1. On this see: Paul Schroeder. The Transformation of European Politics, 1763-1848. (1994). Where it is quite noticeable that Schroeder does not cite Kissinger once in the entirety of the text of more than seven-hundred pages.
2. Ibid. See also: Paul Schroeder, "Did the Vienna Settlement Rest on a Balance of Power". The American Historical Review. (June 1992), pp. 683-705. See also: Robert Jarvis, "A Political Science Perspective on the Balance of Power and the Concert". The American Historical Review. (June 1992), pp. 716-724.
3. For the more egregiously sycophantic statements by Kissinger on Chou see: Henry A. Kissinger. The White House Years. (1979), pp. 741-749. See also, volume two of the memoirs: Years of Upheaval. (1982), pp. 45-49 and passim. According to perhaps Kissinger's best biographer, Jussi Hanhimaki, Kissinger had: 'an extraordinary positive view of the Chinese premier [Chou]'. See, The Flawed Architect: Henry Kissinger and American Foreign Policy. (2004), p. 142.
4. For this see: Raymond Garthoff. Détente and Confrontation. Revised Edition. (1994), pp. 24-36 and passim. See also: Hanhimaki, op cit., pp. xviii-xix and passim.

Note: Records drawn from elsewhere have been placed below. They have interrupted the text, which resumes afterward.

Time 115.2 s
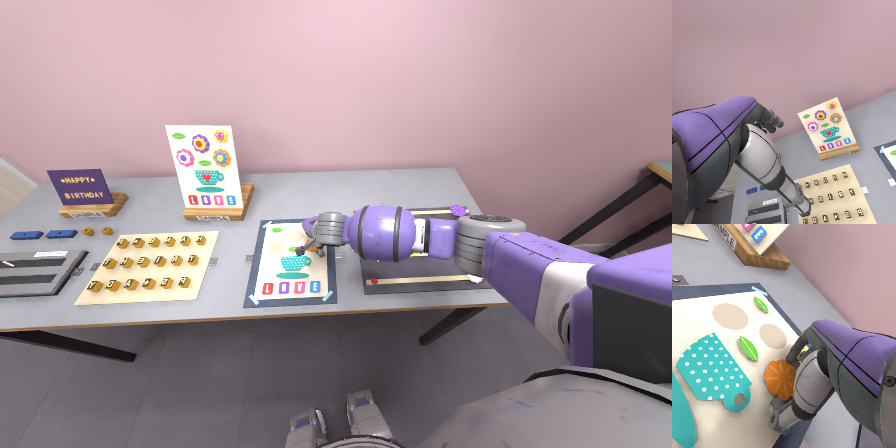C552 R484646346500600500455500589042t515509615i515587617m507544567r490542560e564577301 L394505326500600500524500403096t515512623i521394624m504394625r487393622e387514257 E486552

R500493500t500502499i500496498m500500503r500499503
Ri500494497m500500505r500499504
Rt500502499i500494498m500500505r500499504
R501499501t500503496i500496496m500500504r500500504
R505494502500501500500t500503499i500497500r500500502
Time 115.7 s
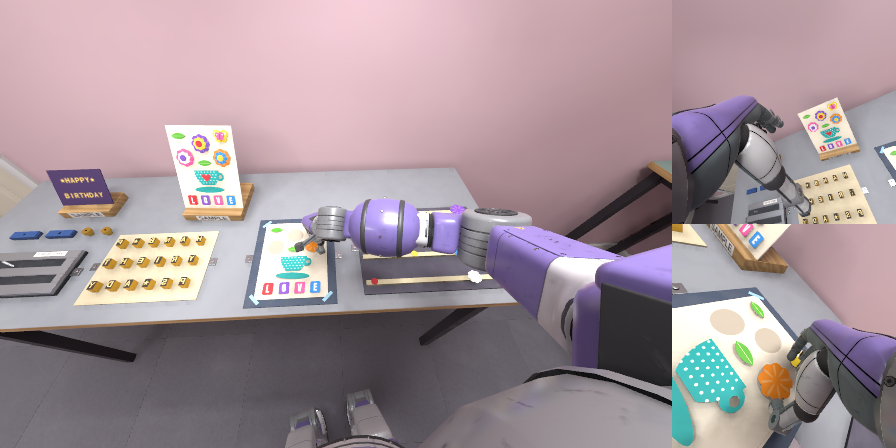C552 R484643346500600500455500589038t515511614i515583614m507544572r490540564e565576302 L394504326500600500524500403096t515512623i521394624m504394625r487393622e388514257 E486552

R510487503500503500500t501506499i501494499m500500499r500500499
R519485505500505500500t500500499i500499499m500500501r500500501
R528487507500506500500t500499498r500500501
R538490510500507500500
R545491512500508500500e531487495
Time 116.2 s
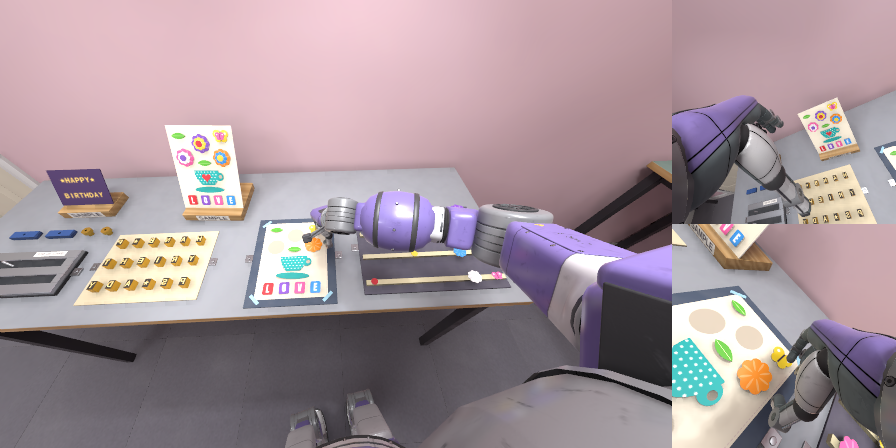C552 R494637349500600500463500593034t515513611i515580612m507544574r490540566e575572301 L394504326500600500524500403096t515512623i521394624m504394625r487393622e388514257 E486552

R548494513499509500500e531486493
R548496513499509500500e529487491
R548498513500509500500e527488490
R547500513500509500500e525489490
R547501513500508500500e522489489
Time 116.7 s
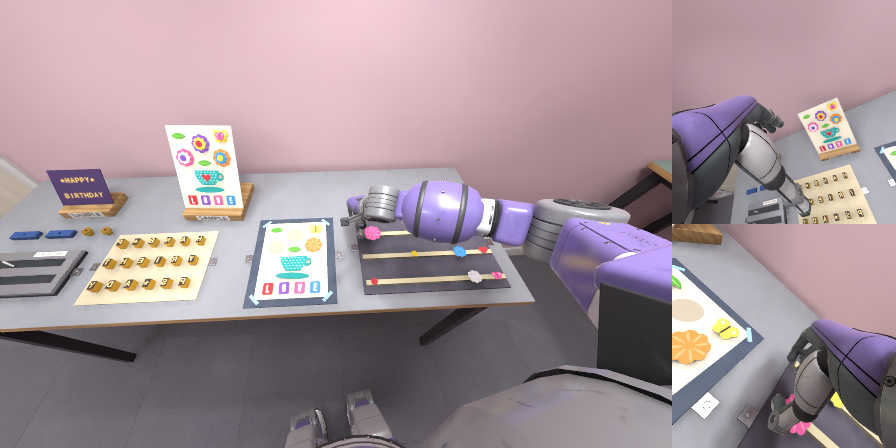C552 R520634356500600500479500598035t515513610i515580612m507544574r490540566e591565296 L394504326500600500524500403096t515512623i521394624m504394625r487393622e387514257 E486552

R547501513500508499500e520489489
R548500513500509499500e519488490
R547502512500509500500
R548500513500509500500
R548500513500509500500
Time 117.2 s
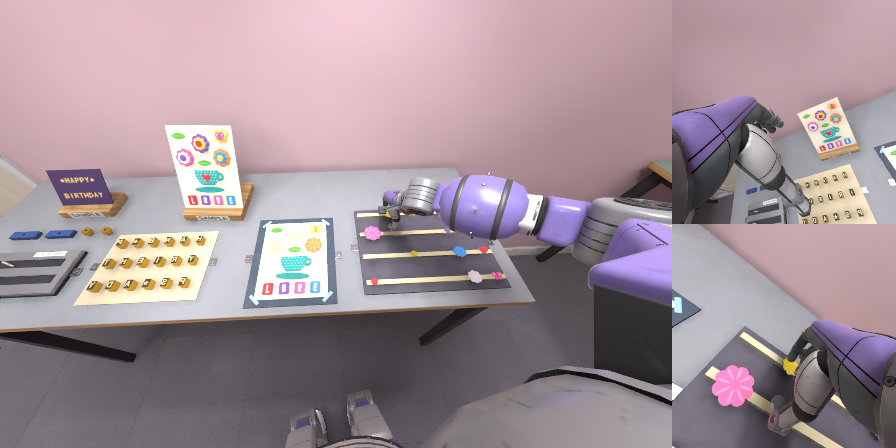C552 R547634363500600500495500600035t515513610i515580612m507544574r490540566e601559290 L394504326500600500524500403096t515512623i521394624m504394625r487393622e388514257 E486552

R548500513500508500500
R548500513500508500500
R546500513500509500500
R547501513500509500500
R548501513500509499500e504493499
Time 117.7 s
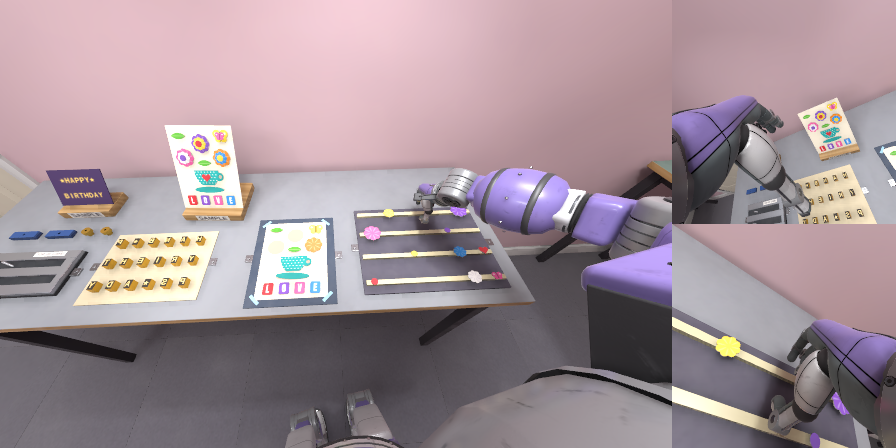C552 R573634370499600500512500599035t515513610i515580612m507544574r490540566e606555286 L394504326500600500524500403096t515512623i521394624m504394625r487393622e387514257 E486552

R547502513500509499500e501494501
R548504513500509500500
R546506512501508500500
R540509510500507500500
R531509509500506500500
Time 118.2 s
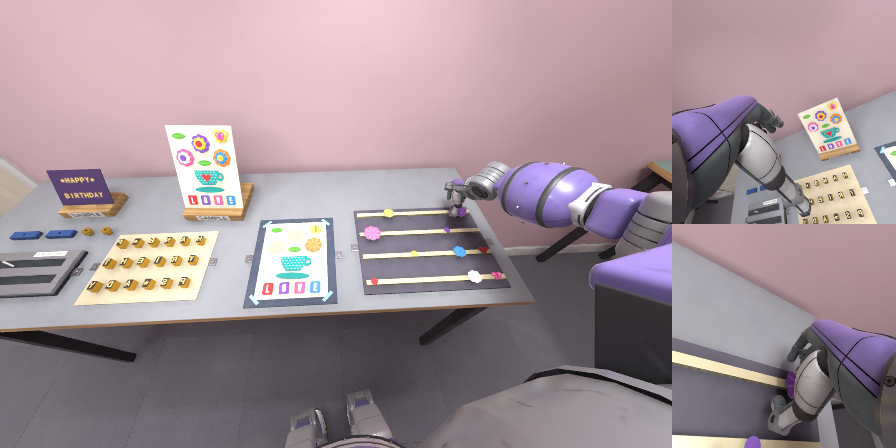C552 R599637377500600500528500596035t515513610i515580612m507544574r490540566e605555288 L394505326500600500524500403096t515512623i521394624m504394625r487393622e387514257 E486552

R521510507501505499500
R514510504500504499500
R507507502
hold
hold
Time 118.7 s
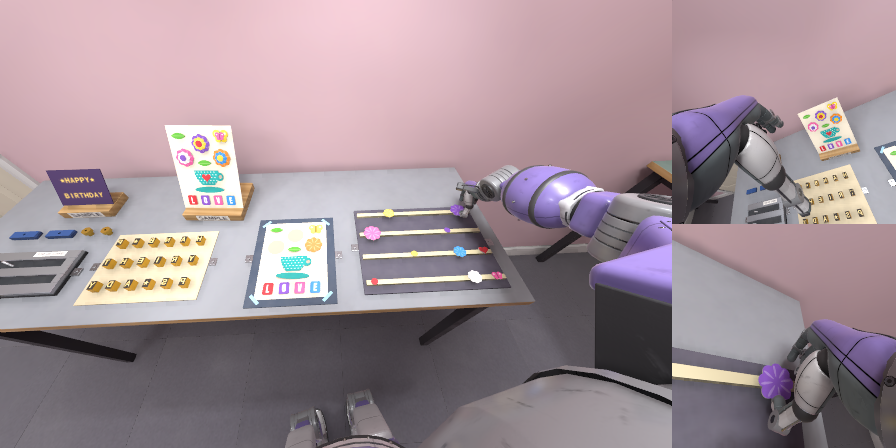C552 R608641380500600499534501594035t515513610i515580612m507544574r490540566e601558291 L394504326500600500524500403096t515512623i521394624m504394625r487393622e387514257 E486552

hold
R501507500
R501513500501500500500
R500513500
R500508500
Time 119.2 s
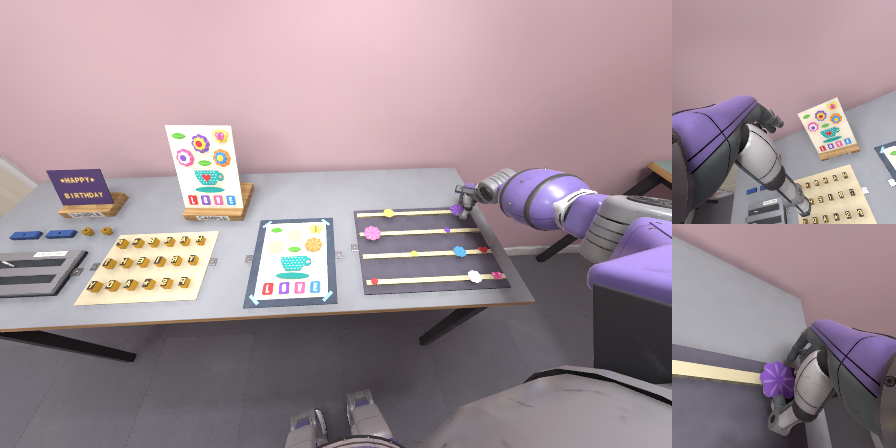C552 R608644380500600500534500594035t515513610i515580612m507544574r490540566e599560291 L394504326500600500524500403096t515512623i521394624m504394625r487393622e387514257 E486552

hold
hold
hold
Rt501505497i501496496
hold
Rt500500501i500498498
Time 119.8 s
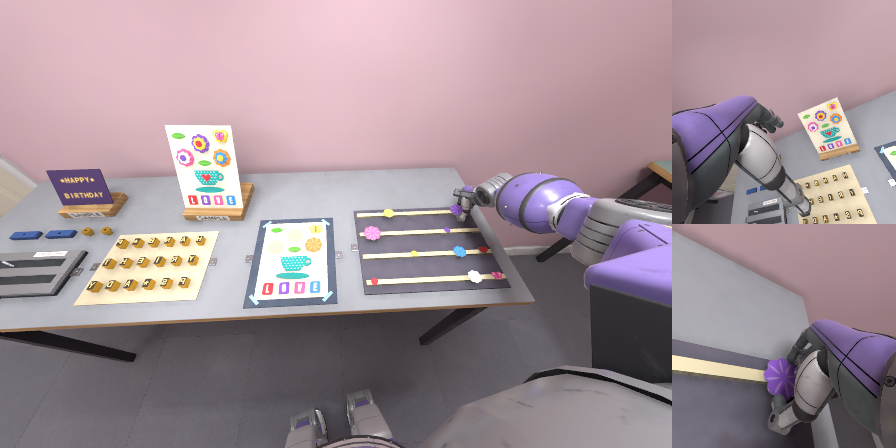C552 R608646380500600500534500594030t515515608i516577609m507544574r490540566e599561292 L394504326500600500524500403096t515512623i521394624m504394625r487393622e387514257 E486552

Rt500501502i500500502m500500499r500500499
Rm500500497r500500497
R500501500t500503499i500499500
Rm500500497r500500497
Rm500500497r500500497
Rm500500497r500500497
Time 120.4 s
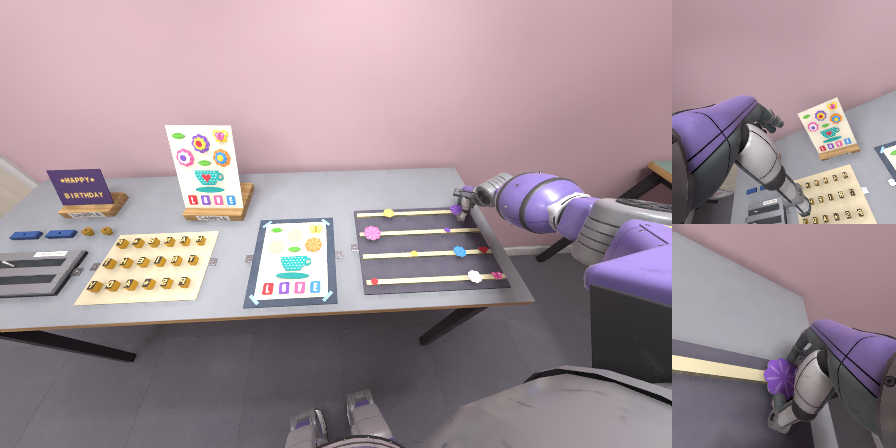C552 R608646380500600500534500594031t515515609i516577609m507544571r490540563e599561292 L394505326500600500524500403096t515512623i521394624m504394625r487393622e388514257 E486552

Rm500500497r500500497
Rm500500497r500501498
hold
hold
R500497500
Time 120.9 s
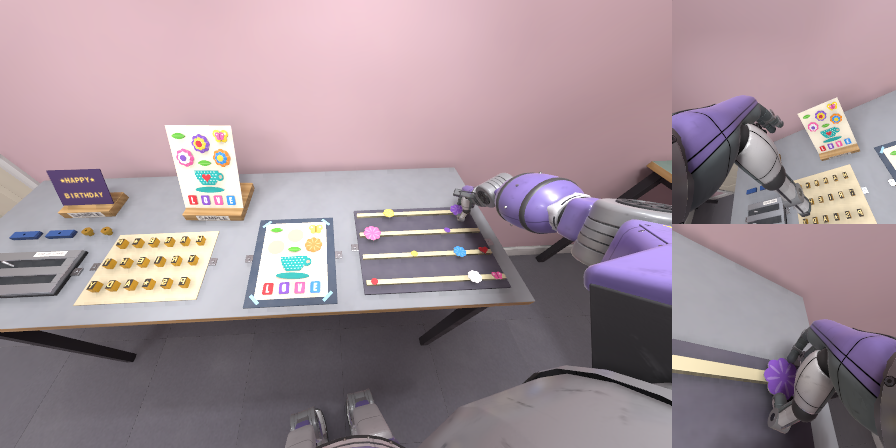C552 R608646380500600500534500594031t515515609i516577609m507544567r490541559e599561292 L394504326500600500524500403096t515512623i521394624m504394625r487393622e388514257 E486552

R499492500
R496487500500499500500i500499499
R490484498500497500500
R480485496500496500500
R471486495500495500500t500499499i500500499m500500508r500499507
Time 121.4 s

5. For the recent reviews of the historical literature, see: Hew Strachan, "Review Article: The origins of the First World War." International Affairs. (March 2014), pp. 429-439; William Mulligan, "The Trial Continues: New Directions in the Study of the Origins of the First World War." English Historical Review. (June 2014), pp. 639-666. Romedio von Thun-Hohenstein, "Review." The Royal United Services Institute. (February / March 2014).